Lanyard wanted to tell the speaker he was a fool, it was impossible for one to have come through that motor wreck, impossible for any mortal to have been caught between two heavy cars meeting head-on in headlong flight, without incurring desperate if not deadly injuries. How reasonable and true that was this pain proved that racked him from head to foot, but more particularly his head, and made him want to retch, pain so acute it paralyzed the very instinct to complain . . .

His tongue temporarily refusing its office, Lanyard contented himself with a grunt through locked teeth; and because his knees were as water, hung on with both hands to the rounded surfaces that met behind his back to form the angle, till presently the pain grew less, the feeling of nausea passed off, his senses renewed contact with their environment and flashed strange tidings to his brain in respect of conditions they could neither grasp nor accomodate themselves to.

Some moron (he inferred) had taken to amusing himself with the headlights of one of the motor-cars, switching them on and off while they stared Lanyard full in the face at such close range that he was conscious of the heat they generated between the spaces of darkness. Furthermore, a storm of sorts had evidently sprung up out of that clear midnight sky: he remembered well how cloudless it had been just before the collision, how bright with mockery the gibbous moon; the boding calm which had bound everything in Nature he recalled distinctly, too. But now a great wind was shrieking like a warlock, gusts of warm rain spattered the flesh of his face, the very earth beneath him was convulsed, bucking and rocking like a wild mustang, and the keen, sweet smell of the inland night had given place to the salt breath of the sea . . .

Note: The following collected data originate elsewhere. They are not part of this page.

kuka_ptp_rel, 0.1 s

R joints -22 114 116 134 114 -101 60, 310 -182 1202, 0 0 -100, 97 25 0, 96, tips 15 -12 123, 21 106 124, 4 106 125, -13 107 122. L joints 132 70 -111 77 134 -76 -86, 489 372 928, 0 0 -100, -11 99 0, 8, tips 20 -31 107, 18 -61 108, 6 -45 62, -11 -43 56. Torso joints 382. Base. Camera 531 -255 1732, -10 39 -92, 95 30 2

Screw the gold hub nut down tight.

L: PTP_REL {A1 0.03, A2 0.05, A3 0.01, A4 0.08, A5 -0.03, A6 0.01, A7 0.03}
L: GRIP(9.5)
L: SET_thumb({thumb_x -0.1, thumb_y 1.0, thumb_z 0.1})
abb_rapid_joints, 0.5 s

Lanyard opened his eyes, only to close them tight the next instant and shut out what indisputably was the delusion of a mind deranged; yet a vision so vividly coloured and in every particular so circumstantial, stamping the retinas with an impression of so much brilliance and animation, that he could not refrain from looking again, if only to convince himself of the sheer wonder of it—but half expecting his sight, on this occasion, to be greeted by another illusion and a different, if one quite as impossibly unreal.

He saw, however, precisely what he had seen, and rejected, before . . .

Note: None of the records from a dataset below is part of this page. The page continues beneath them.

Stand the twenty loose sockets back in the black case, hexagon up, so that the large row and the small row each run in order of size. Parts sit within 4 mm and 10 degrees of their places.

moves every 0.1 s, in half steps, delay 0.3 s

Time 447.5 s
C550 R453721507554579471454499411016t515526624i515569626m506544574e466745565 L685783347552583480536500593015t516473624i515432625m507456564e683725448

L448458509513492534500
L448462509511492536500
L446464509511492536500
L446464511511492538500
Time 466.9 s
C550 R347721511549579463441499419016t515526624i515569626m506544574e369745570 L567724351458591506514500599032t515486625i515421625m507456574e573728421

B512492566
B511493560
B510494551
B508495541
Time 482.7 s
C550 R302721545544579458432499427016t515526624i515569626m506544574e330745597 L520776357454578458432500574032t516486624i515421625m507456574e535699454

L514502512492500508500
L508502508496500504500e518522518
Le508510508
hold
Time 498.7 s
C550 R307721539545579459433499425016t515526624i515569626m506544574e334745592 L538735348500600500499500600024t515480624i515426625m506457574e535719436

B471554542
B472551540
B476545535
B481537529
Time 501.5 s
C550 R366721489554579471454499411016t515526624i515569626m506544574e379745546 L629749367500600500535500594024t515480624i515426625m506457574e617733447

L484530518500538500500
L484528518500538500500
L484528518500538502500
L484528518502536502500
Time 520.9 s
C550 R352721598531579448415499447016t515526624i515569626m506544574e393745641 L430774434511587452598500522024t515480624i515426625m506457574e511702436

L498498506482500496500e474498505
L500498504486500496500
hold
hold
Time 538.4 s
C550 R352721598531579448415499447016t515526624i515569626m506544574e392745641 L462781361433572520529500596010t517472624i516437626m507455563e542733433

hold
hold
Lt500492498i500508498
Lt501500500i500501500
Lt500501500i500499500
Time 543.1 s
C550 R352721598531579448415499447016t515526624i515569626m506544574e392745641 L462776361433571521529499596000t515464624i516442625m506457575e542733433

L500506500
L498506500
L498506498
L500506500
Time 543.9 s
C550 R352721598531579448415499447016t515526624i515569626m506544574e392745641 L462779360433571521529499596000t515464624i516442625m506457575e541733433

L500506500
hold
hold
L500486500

A length of steamer deck, looking forward from the angle in which he stood at the after end of the superstructure, with deck-chairs all folded and lashed to the inner rail and window-ports all fast; its scoured planking now blue with shadow cast by the deck overhead, now flooded with sun glare from end to end, as the vessel rolled in a rough seaway. Beyond the rail a bright blue sky without a cloud, a horizon unbroken by any loom of land, a sea of incredible ultramarine creaming under the lash of a full gale, the sleek hollow bellies of its charging waves a-dazzle with the sun's spilled gold, its flying spindrift sprays of diamond-dust . . .

Forward, opposite the entrance to the saloon companionway, a girl clinging to the rail, bobbed blonde hair fluffed out by the wind, filmy yellow sweater and brief sports-skirt of white silk moulded to her slender young contours, intent eyes turned aft to Lanyard. In the dark mouth of the door a cluster of men and women, likewise staring. Nearer and a little to the left a lithe young man of British stamp, wearing a look of cheerful concern and the white-duck jacket of a steward, with long legs well apart balancing to the motion of the vessel while he watched Lanyard.

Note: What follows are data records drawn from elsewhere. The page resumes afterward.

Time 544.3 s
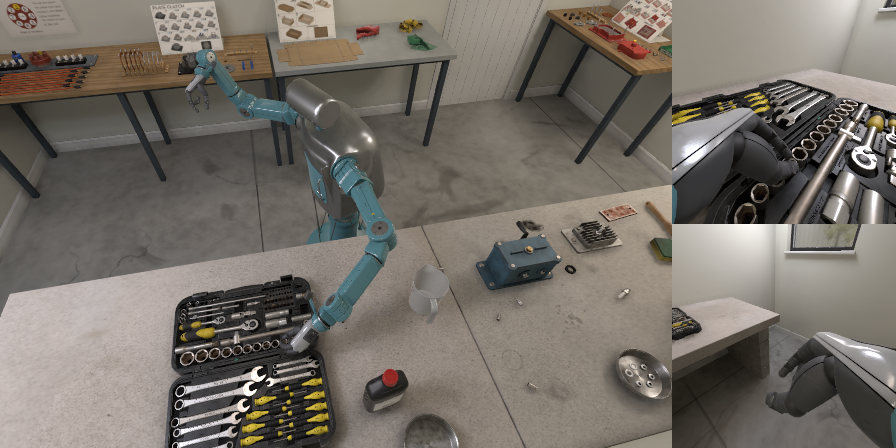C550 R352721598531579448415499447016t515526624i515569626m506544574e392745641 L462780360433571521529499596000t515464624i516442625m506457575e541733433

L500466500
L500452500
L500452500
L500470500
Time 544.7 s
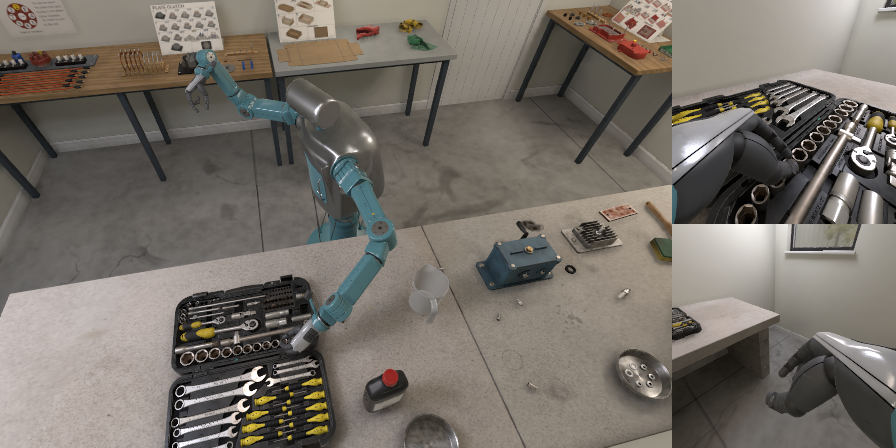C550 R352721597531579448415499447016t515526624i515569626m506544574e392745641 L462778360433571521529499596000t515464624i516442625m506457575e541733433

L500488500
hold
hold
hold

Finding himself the target of the latter's bemused regard, the man grinned broadly. "Nahsty tumble, sir," he cried in the penetrating pitch of a seafarer schooled to talk against the wind, and with an inflexion that suited precisely his racial type—"and a wicked crack it did give your 'ead and no mistike. Like a pistol shot it sounded. Thought for a minute it 'ad done you in for fair, but it didn't take long to mike sure you 'adn't broke' no bones. 'Ow do you feel now, sir?"

"What . . ." Lanyard's voice in his hearing was attenuated and strange. His tongue felt unwieldy. "What? . . ."

The figure in the white jacket waved a hand toward the foot of a ladder nearby. "You was comin' down from the bridge-deck, sir—don't you remember?—when a sea 'it us and knocked you clean off your pins. 'Ad to 'ang on to the rail to keep from bein' knocked abaht myself."